3 minute read
How Great Are ‘Get Back,’ ‘Ted Lasso’ & ‘Shrinking?’ So Great!
By GARY NAGER Editorial
I’m old enough to remember when TV was predominantly three networks and a few independent stations showing reruns of shows that were older than I am.
Even so, I have to admit that over the last couple of years (thanks to Covid?), Jannah and I have embraced not only the great programming that has been shown for many years on pay-cable networks like HBO and Showtime (from crime dramas like “The Sopranos” and “Ray Donovan” to comedies like “Californication” and “Weeds), we have continued to add any number of streaming TV services, including Disney+ (you know I had to watch all of my Marvel Studios movies and shows), Prime Video (“Marvelous Mrs. Maisel”), HBO Max (“Hacks” and some of the DC Comics content) and Netflix (“The Queen’s Gambit,” “Ozark,” etc.).
This year, after not having watched a documentary film of any kind for many years, Jannah and I started to watch “The Beatles: Get Back,” in which renowned director Peter Jackson (“The Lord of the Rings”) re-tells the story of the recording of the final album released by the Fab Four — “Let It Be,” which was, at first, to be called “Get Back” — as all 160 hours of those sessions in 1969 were captured on film and boiled down by Jackson to three 2.5-hour segments.

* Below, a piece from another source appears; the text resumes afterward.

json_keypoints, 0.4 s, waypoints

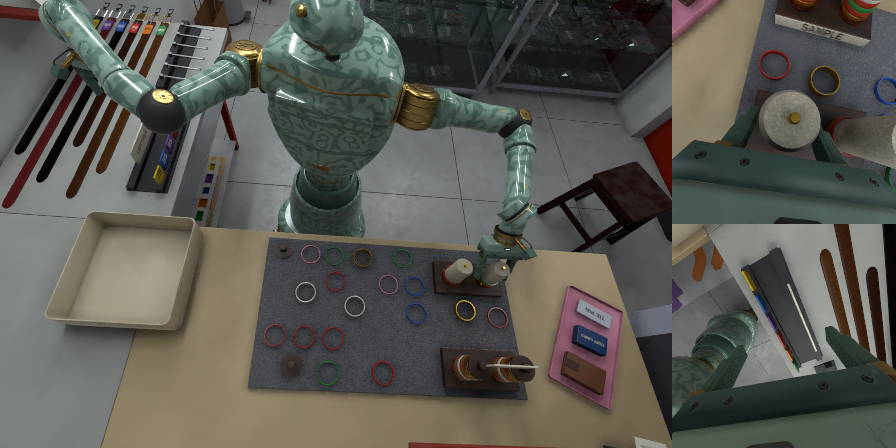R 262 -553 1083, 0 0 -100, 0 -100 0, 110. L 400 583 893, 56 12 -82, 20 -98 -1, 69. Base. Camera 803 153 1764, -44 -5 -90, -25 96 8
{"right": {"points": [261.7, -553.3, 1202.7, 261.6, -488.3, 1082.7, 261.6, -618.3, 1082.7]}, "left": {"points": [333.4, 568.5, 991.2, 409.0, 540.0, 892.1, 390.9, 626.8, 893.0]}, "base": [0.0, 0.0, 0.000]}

But, honestly, both of us were left wanting more. “Get Back” re-tells everything about the Beatles, from their days as teenagers in Liverpool first playing together as The Quarrymen, through their unstoppable “Beatlemania” run as the most famous band in the world, through the end of the “Get Back” sessions. We see George Harrison quit and come back, the silly personalities of John Lennon and Paul McCartney, Ringo Starr as the group’s quiet peacemaker, and even the ever-present Yoko Ono, who was blamed for breaking up the band. Please watch “Get Back!”
Several people told me how great the Jason Sudekis vehicle “Ted Lasso” on Apple TV+ was long before we binge-watched the first two seasons of how an unsuccessful U.S. college football coach becomes the manager of a British Premier League “futbol” team. Hilarious and poignant, “Ted Lasso” has won back-to-back Primetime Emmy Awards for Best Comedy, Best Actor (Sudekis) and Best Supporting Actor (Brett Goldstein as the scene-stealing Roy Kent) and 11 wins among 40 nominations in two years. If you’re not watching the third (and supposedly final) season of “Ted Lasso,” you probably just don’t love great TV.
Another Apple TV+ show that has an outside chance of dethroning “Ted Lasso” this year is the surprisingly hysterical and sweet Jason Segel (“How I Met Your Mother”) vehicle “Shrinking,” which also stars Harrison Ford and Jessica Williams (“The Daily Show”) as psychotherapists.
Segel and Brett Goldstein are co-exceutive producers of “Shrinking,” where Segel (who plays Jimmy) has just lost his wife and decides to try a new approach to helping his patients. He and Williams (who plays Gaby, the show’s most lovable character — or is it Jimmy’s best friend Brian, played by Michael Urie?) work for the curmudgeonly Ford, and the ensemble includes TV vets Christa Miller (“Scrubs”) and Ted McGinley (“Happy Days,” “Married With Children”).
Not watching these two yet? You should be!